Buell closed this fall as part of budget cuts in the Beecher district.

Saturday night's public premiere at the Toronto festival, generally regarded as North America's biggest film showcase, brought Moore a standing ovation. The left-leaning, Davison-bred director has been a festival favorite since "Roger & Me," his film about Flint and General Motors, played there in 1989.

"This will be a difficult film for Americans to watch," Moore told the Canadian audience after the screening. "It isn't really about guns as much as it is about the American psyche."

"Bowling for Columbine" premiered last spring at the Cannes Film Festival in France, where it earned a special Jury Prize as that festival's first honored documentary in 46 years. It is to be released to theaters starting in October by United Artists.

The Rolland tragedy occurred while Moore was making a movie in which another schoolroom tragedy -- the 1999 shootings at Columbine High School in Littleton, Colo. -- plays a central role.

Moore shows a Detroit TV reporter on the scene in Flint commenting off-camera about the senselessness of the Rolland shooting, and then bragging that his footage will be picked up by national news networks.

Busch talks about the pressure put on him by "gun nuts" who wanted "to hang" the 6-year-old boy who pulled the trigger.

Pickell is shown criticizing state welfare-to-work programs.
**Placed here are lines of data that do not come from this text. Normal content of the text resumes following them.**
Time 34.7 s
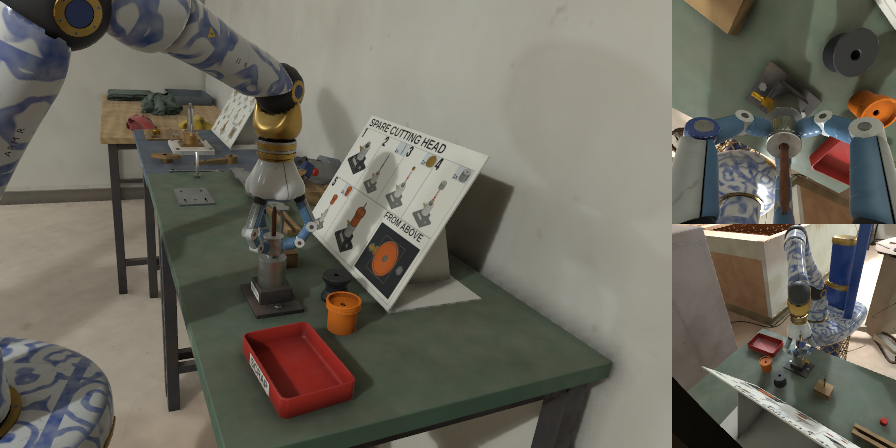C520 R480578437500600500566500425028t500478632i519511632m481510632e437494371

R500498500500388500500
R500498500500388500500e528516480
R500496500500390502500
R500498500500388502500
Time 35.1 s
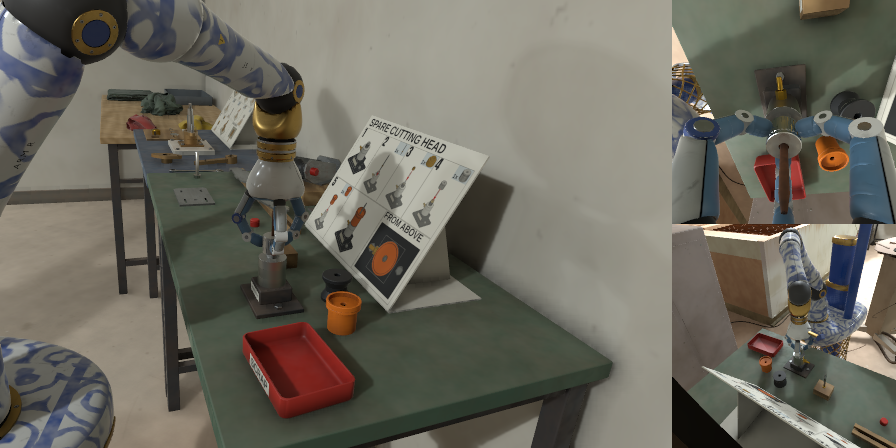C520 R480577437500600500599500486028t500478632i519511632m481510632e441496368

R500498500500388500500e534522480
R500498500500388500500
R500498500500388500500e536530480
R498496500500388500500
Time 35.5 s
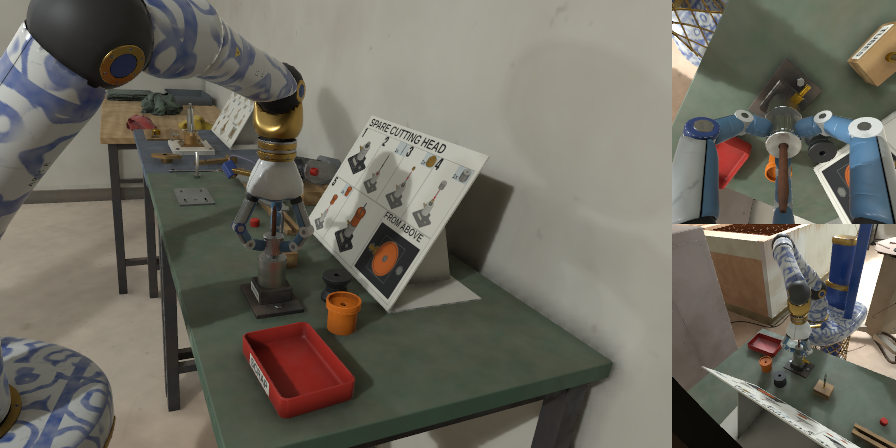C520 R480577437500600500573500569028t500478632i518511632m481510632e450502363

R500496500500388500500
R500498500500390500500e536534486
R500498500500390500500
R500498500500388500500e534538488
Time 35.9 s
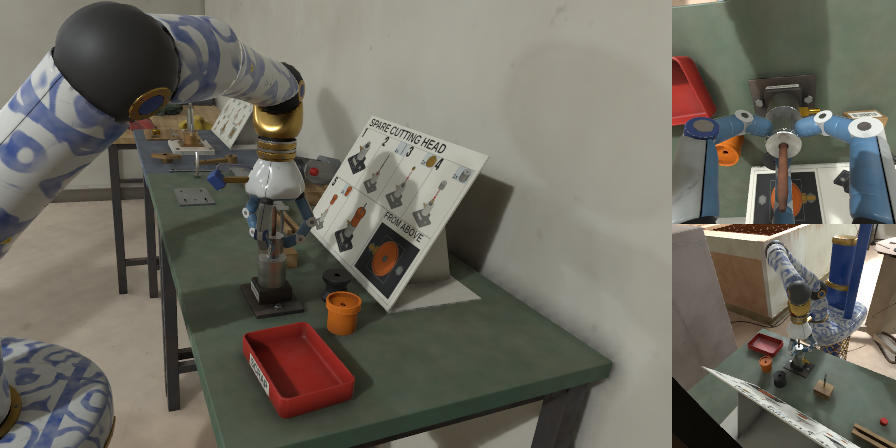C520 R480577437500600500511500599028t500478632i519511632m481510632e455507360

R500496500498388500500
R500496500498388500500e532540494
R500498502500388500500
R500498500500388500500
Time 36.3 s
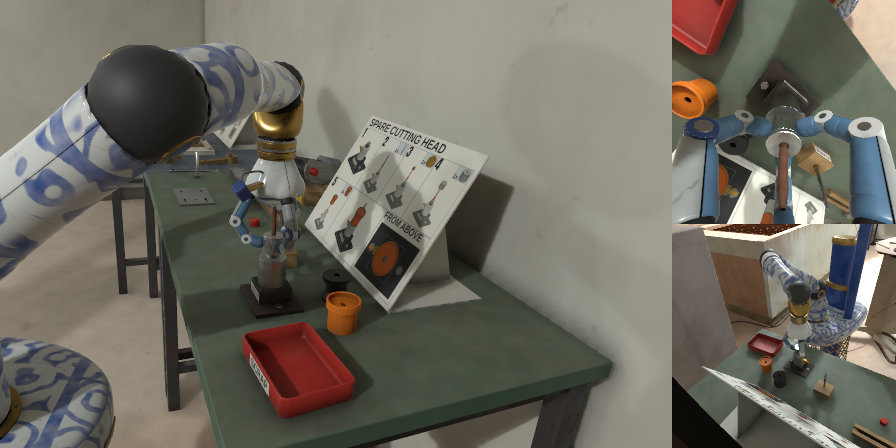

The film implies that anti-welfare programs contributed to the neglect of the boy by forcing his mother, Tamarla Owens, to work out of town at an Auburn Hills restaurant.

Owens was evicted from her home shortly before the shooting and left her son with a relative, from whose home the boy gained access to the gun.

Moore confronts media mogul Dick Clark, whose themed restaurant at Great Lakes Crossing employed Owens, and interviews actor Charlton Heston, president of the National Rifle Association. Heston is shown visiting Flint and Littleton shortly after their respective shootings; he and other NRA officials spoke at a pro-gun rally at the IMA Sports Arena in October 2000.

The Toronto festival is considered an important launching spot for major fall releases, including Academy Award hopefuls. The Detroit-made "8 Mile," starring rapper Eminem, is being shown here as a work in progress ahead of its release in November.

Reviews in two major Toronto newspapers greeted "Bowling for Columbine" with differing views. The Toronto Star said the film "begins with sharpshooting accuracy and breaks down into scattershot fanaticism." The Sun lauded it as "great entertainment with socio-political value."

Moore said he made "Bowling at Columbine" because of his discontent with the "American mentality" of "every man for himself" and "I, me, mine."

"(People) are easily manipulated through race and fear to have guns in their homes," he said, "... and bad things can happen because of it."